Повседневная жизнь Китая в эпоху Мин (Малявин) - страница 210

Принцип «одной черты» отчетливо прослеживается и в пластике популярного в ту эпоху псевдопримитивистского, так называемого деревенского стиля — одного из самых утонченных памятников классической китайской скульптуры. В «деревенском» стиле поверхность материала оказывается, по существу, функцией постоянно меняющихся линий и как бы теряется, рассеивается в их текучей, затейливой и все же как будто стихийно разрастающейся паутине. Здесь форма, подобно образу в живописи, «не держит» стиль, становится материалом для пластической импровизации, соскальзывает в чистую, хаотически-неопределенную вещественность, становится пустотелой, преображается в сгусток энергии. Но эта последовательная деформация неожиданно обнажает внутреннюю определенность творческого духа и потому созидает надсубъективный «большой стиль», присущий целой традиции. В рамках этого «большого стиля» становится возможным устойчивое сопряжение изящества и простоты, архаистски целомудренного покоя и обостренной чувственности, которое задает условия и одновременно границы для индивидуального творчества.

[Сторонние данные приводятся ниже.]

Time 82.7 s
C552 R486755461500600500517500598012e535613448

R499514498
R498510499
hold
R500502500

Линия — всегда одна и та же и всегда другая. Это значит, что она постоянно разлагается на разрывы в длительности, на сгущения и пустоты. Минские художники знали то, что в Европе было открыто сравнительно недавно экспериментальным путем: человеческий глаз не воспринимает линии во всей их протяженности, он «считывает» их скачками, отмечающими перемены в данных восприятия, рубежи нашего опыта. На китайских пейзажах линии, особенно границы плоскостей, часто преобразуются в точки, которые как бы указывают на значимые разрывы в длительности сознания и в конечном счете — на невозмутимый покой духа, отстраненного от всякой психической или интеллектуальной данности. Эти минимальные смысловые единицы картины — путеводные звезды сознания, которые стимулируют его созерцательное усилие и обращают его к вечнотекучей не-данности Подлинного Сердца.

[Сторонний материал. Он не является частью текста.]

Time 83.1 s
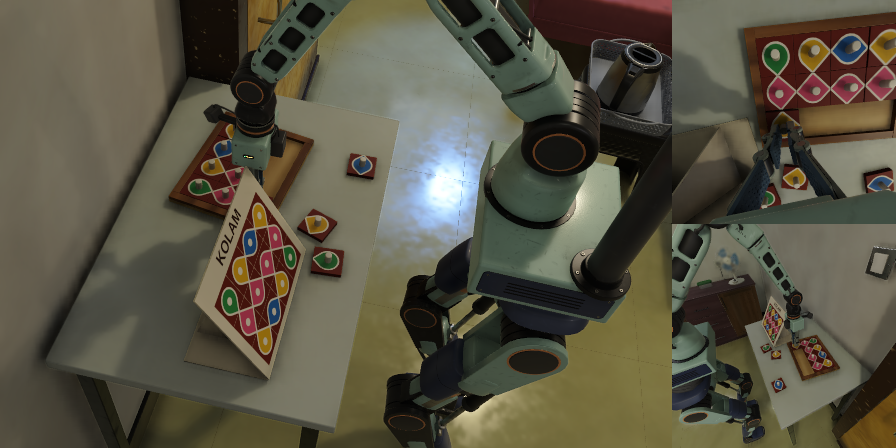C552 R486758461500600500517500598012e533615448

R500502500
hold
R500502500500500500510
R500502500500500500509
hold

В китайской живописи движение образов при всех его непредсказуемых и неожиданных поворотах совершенно непритязательно и безыскусно, ибо оно хранит в себе нечто как нельзя более естественное — пульсацию живого тела бытия. Сокровенные каналы, по которым передавался внутренний импульс жизни, траектории, образованные взаимодействием ритмов материи и пространства, китайские художники называли «драконьими венами» (термин, как мы уже знаем, общий и для эстетики, и для традиционной физики Китая). Сеть «драконьих вен», теряющаяся в бесконечно сложной геометрии пространственно-временного континуума, в каждом моменте ее развертывания предстает сцеплением оформленного и пустотного, протяженного и прерывистого. Мы наблюдаем признаки этого сцепления в излюбленных китайскими живописцами изгибах ветвей и завихрениях облаков, петляющих тропинках и потоках, ломаных контурах гор, кружевных очертаниях камней, изобилующих пустотами, — во всем, что производит впечатление обрыва, перехода в инобытие, схождения несходного.